犬と猫の水難事故

犬や猫を海や川へ連れて行く機会はありますが、水難事故は自然の水辺だけで起こるわけではありません。犬猫の溺水事故について正確な発生件数は分かっていません。

2008年に報告されたアメリカの調査では、淡水に水没した犬25頭、猫3頭の計28頭が検討されています。事故の71%は5~9月に発生し、13頭が川・池・湖などの自然水域、14頭が人工的な水場でした。人工的な水場のうち12頭はプールで、浴槽での事故もありました。

執筆:圓尾 拓也(腫瘍科認定医・獣医学博士)

「犬は泳げる」とは限らない

事故原因が分かった16頭では、水への転落が5頭、凍った川や湖の氷を踏み抜いた犬が3頭でした。さらに、泳ぎが得意だった犬が水底の泥に足を取られた例、プールカバーの下に閉じ込められた例、泳いでいる最中にけいれん発作を起こした例なども報告されています。

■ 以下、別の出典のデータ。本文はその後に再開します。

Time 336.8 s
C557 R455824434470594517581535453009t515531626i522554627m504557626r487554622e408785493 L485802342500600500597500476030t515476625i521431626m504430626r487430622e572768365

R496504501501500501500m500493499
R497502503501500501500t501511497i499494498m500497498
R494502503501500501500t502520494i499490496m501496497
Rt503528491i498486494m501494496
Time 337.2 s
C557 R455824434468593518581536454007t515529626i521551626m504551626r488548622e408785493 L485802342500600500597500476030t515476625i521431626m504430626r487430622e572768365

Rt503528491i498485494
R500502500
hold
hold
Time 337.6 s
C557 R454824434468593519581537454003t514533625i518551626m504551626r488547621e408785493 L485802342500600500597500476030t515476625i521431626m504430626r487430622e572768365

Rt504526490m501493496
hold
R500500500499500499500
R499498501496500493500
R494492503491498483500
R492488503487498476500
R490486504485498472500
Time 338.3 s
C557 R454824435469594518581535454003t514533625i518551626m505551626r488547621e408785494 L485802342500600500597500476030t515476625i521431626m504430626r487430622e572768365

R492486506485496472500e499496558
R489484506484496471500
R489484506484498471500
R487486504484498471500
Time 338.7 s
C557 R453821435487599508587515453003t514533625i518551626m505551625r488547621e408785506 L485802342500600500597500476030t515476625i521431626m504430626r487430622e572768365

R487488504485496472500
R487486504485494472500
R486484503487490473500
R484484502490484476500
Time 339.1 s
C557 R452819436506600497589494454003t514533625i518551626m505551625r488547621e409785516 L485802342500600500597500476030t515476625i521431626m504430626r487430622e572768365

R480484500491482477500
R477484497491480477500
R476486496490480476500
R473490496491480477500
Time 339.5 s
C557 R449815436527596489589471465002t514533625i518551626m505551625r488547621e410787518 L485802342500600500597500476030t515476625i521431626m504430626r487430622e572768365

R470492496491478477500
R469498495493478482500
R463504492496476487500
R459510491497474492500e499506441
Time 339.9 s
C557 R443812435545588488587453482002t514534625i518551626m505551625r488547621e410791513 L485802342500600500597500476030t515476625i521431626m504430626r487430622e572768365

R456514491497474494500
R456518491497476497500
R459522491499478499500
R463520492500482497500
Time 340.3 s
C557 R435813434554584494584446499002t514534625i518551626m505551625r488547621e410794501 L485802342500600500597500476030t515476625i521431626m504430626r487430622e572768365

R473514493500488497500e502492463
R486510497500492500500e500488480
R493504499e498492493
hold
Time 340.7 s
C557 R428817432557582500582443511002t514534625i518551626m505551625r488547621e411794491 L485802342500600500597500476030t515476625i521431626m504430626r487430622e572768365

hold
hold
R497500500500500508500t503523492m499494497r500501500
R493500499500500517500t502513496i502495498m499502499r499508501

つまり、泳ぎが得意かどうかだけでは安全性を判断できません。疲労、流れ、障害物、病気、予期しない事故などによって、どの犬でも泳げなくなる可能性があります。

溺れた後は呼吸状態に注意

この28頭では、21頭、つまり75%に呼吸器障害が認められました。神経症状も12頭にみられ、最終的に18頭(64%)が退院しました。死亡または安楽死となった10頭のうち9頭では、呼吸不全が死亡または安楽死の主な理由でした。

肺は水難事故で最も障害されやすい臓器です。水を吸い込むと肺胞が水浸しになり、酸素を十分に取り込めなくなることがあります。実際、この報告でも15頭で肺炎または急性肺障害が疑われ、死亡例ではARDS(急性呼吸窮迫症候群)に一致する肺病変も確認されています。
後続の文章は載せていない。